Whenever I ask indie filmmakers how they got funding for their movie they always describe a mysterious millionaire they never met who appeared out of nowhere needing to get rid of money for tax purposes. If you know this millionaire please connect me asap….
*crosses the street slowly in front of your car at an extreme and unnecessary angle*
I want to be 14 again so I can ruin my life differently. I have new ideas.
Me: We should get a bigger car.
Wife: You’re not thinking we should have another kid, right?
Me: No, I’m just tired of being able to hear the ones we do have when we are driving.

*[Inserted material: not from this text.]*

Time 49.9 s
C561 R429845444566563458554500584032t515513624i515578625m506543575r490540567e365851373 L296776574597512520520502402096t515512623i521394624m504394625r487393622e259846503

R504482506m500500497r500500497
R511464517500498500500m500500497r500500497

Sometimes, I feel like everything is garbage & I get overwhelmed but then I imagine how I’d feel if I was a raccoon and suddenly, being surrounded by garbage isn’t so bad. In fact, by raccoon standards, being surrounded by garbage is actually great. Life is about perspective.
A child stared at me for ten minutes before he asked what that was on my face
His mum replied ‘that’s a beard’I was that kid’s first beard
Imagine of clown was just a way of life and not a job. You go to a restaurant and there’s a clown waiter. You get sick and there’s a clown surgeon.

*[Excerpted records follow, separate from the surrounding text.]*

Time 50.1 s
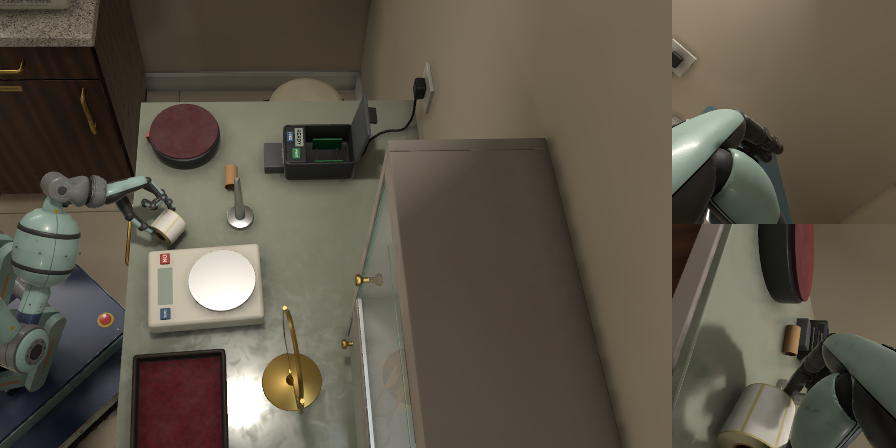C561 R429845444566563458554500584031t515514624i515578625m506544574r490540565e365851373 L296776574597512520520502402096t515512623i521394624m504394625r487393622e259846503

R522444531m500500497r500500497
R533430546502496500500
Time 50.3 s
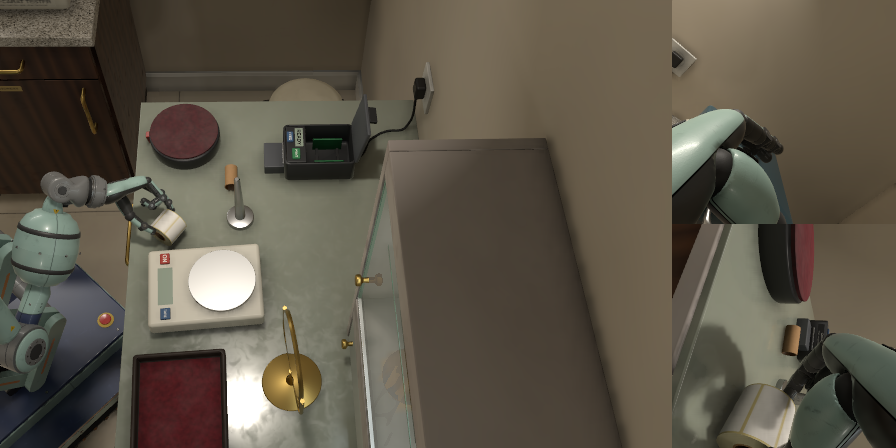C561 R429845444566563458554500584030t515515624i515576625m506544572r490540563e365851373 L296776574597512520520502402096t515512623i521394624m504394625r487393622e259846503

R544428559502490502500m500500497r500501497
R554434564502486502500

“I love Justin Bieber” well I love McDonalds but you dont see me making an account pretending to be a chicken nugget, do you?

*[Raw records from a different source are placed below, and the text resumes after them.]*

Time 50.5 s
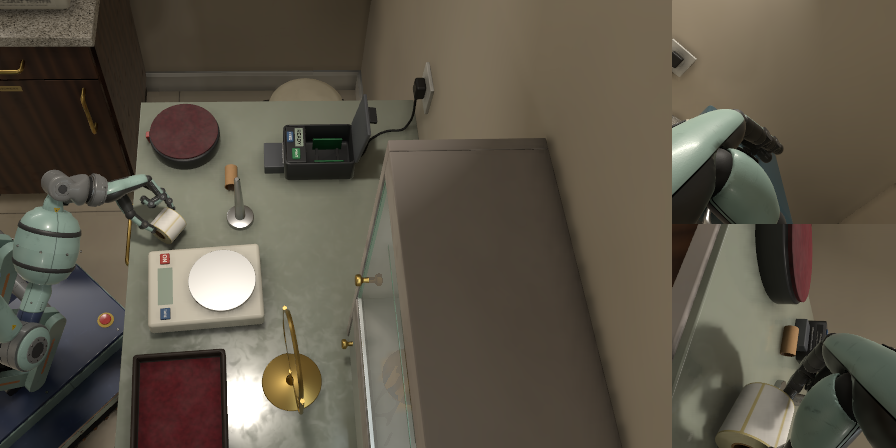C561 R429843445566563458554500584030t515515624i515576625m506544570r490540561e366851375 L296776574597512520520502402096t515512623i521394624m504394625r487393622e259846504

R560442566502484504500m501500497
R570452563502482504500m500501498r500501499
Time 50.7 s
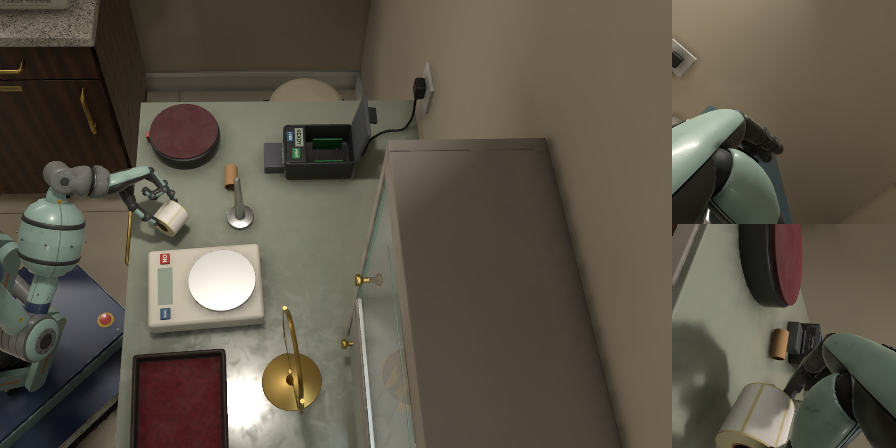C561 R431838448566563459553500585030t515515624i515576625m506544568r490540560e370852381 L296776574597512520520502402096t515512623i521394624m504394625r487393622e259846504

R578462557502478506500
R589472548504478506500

A little discriminatory towards Jesus.
They’ll continuously make Fast & Furious movies until it’s a bunch of old men trying to get out of a grocery store parking lot
Some people rescued a great white shark that washed up on a beach, just like sharks would do for us if we were carried out into the ocean.
What idiot named it balding & not vanishing into thin hair
A haunted house but it’s just me walking from room to room to see the mass destruction that occurred when I left my kids alone for 5 min to take a shower.
Daughter: goodnight Mama.
Wife: goodnight.
Daughter: goodnight Dada.
Me: goodnight.
Daughter: goodnight Moon.
Me: [high pitched voice] goodnight.
Daughter: the moon doesn’t sound like that.
Moon: yeah I don’t sound like that.
[first day in prison]
Hey new fish what you in for?
“Killed 4 people during a game of Mario Party”
*everyone backs away slowly*
A fancy juice bar shut down near my house, and I am terrified of what the next level of gentrification might be. A gastropub/crossbow range? A CBD eye drop salon? A private club for dogs who don’t believe in vaccines?
You always hear about cops planting evidence.
Never about the cops who nurture and water it every day so it will grow into an evidence tree.
I don’t understand what someone gets out of arguing with a complete stranger.
Fight with your family like the rest of us.
I looked up foods that could trigger my acid reflux and decided to embrace the acid reflux.
Cathy on FB is “feeling annoyed” and is asking why people even own cell phones if they’re not gonna answer.
Can I tell her? Pleeease.
If my metabolism and serotonin were employees they would have been so fired by now
I tell jokes for free but my therapist still expects payment every time he sees me perform my one hour special
absolutely convinced that at least half the time when the optometrist flips the lens and says which is better, one or two, there’s no difference and they’re either trying to trick me or see if i can be trusted
After spicing things up in the bedroom, don’t rub your eyes for at least 30 minutes.
Me: Rumplestiltskin is such an unrealistic fairy tale. Like anyone would really want a firstborn kid. They’re the worst.
12yo: I can hear you.
If you eat well and exercise, you’ll die fit.